We are very excited to announce the launch of a pilot Slurm cluster at the SSCC. Slurm (Simple Linux Utility for Resource Management) is a powerful system for managing and scheduling computing jobs that is very popular at large-scale research computing centers. The SSCC is currently running a pilot with a small Slurm cluster as we all learn more about it, but we anticipate that it will become the main way SSCC researchers run large research computing jobs.
The easy way to submit a job to Slurm is to log into Linstat and use the ssubmit command. For example:
ssubmit --cores=32 --mem=20g "stata -b do my_do_file"

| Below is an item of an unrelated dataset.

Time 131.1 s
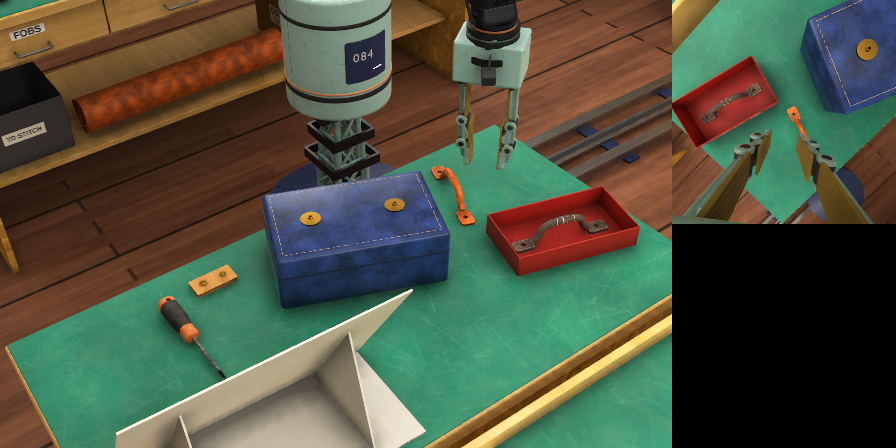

Slurm will then find a server in the Slurm cluster that has 32 cores and 20GB of memory available, and run your Stata do file there. It’s possible your job might have to wait until those resources are free, but once it starts it is guaranteed exclusive use of them—no more having your job slow down or run out of memory because the server is busy. If you’re not sure how many cores and how much memory your job uses, Identifying the Computing Resources Used by a Linux Job will show you how to find out.
Right now the Slurm cluster consists of four servers with 44 cores and 384GB of memory each. If it gets busy (and we hope it will) we’ll move servers from the Condor and Linstat clusters into Slurm. We plan to create a Slurm cluster within Silo as well.
To learn more about the Slurm cluster and how to use it, read Using the SSCC Slurm Cluster. We will also hold three short training sessions on Slurm over the next two weeks, two of them online. Visit our training page for details and to register.
The SSCC’s Summer training schedule is now available. This includes introduction and data wrangling workshops in Stata, R, and Python and regression workshops in Stata and R. We especially want to highlight workshops on regression diagnostics in Stata and R. Researchers who need to run big computing jobs are encouraged to sign up for one of our workshops on running them at the SSCC, which will cover both Linux basics and Slurm.
We’ve also scheduled introduction and data wrangling workshops in Stata, R, and Python for the week of August 29th. All are welcome, but these workshops are especially for incoming graduate students. In our experience, the sooner most graduate students become competent at using statistical software the better (and no, what they learn as undergraduates is not usually sufficient for graduate work). If you are in contact with incoming graduate students, please make sure they are aware of these workshops.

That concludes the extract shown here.